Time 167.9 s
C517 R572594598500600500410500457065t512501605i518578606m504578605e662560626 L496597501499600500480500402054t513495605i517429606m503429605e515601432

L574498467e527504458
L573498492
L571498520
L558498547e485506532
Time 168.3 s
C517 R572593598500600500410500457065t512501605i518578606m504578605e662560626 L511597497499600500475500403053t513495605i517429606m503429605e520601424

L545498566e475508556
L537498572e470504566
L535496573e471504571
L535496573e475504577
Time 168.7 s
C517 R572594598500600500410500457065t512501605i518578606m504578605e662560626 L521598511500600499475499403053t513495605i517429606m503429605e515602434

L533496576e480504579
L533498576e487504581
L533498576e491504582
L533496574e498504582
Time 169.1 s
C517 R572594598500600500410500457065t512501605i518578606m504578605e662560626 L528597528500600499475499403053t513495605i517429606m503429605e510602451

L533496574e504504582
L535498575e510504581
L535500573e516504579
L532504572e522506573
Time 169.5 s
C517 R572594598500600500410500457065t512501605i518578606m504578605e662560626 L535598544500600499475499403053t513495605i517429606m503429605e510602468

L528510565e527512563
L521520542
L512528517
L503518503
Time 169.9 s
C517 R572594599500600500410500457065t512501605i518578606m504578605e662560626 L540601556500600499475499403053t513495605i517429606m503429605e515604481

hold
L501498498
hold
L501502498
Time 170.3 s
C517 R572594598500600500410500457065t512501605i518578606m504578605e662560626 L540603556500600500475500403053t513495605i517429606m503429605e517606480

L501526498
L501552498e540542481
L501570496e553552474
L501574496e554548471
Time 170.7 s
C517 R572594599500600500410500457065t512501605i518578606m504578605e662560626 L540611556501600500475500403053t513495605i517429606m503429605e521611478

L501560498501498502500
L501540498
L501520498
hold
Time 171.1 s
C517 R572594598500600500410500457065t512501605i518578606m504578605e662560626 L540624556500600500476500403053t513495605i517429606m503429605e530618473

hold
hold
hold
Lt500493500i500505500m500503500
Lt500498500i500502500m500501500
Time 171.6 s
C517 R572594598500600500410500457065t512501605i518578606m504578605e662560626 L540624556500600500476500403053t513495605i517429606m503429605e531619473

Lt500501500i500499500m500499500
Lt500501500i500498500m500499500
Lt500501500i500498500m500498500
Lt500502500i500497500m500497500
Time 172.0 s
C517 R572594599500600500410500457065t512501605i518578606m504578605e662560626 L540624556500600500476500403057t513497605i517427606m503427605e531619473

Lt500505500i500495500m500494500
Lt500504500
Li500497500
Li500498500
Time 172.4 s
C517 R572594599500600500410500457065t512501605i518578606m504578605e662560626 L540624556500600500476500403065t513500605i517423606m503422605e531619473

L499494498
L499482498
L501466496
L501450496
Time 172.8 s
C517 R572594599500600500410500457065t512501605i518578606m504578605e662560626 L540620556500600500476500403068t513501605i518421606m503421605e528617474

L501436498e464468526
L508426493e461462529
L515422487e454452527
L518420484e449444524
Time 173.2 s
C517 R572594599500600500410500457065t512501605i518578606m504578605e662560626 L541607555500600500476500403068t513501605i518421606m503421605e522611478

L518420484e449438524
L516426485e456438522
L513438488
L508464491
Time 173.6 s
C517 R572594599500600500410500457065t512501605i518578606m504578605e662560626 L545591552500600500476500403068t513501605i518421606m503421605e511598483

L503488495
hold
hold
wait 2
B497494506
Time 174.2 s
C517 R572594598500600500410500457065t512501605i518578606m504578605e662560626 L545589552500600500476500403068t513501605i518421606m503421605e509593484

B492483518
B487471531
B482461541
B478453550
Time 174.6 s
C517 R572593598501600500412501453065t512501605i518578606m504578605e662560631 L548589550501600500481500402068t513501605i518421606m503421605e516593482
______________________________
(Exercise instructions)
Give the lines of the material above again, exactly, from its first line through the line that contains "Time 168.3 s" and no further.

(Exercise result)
Time 167.9 s
C517 R572594598500600500410500457065t512501605i518578606m504578605e662560626 L496597501499600500480500402054t513495605i517429606m503429605e515601432

L574498467e527504458
L573498492
L571498520
L558498547e485506532
Time 168.3 s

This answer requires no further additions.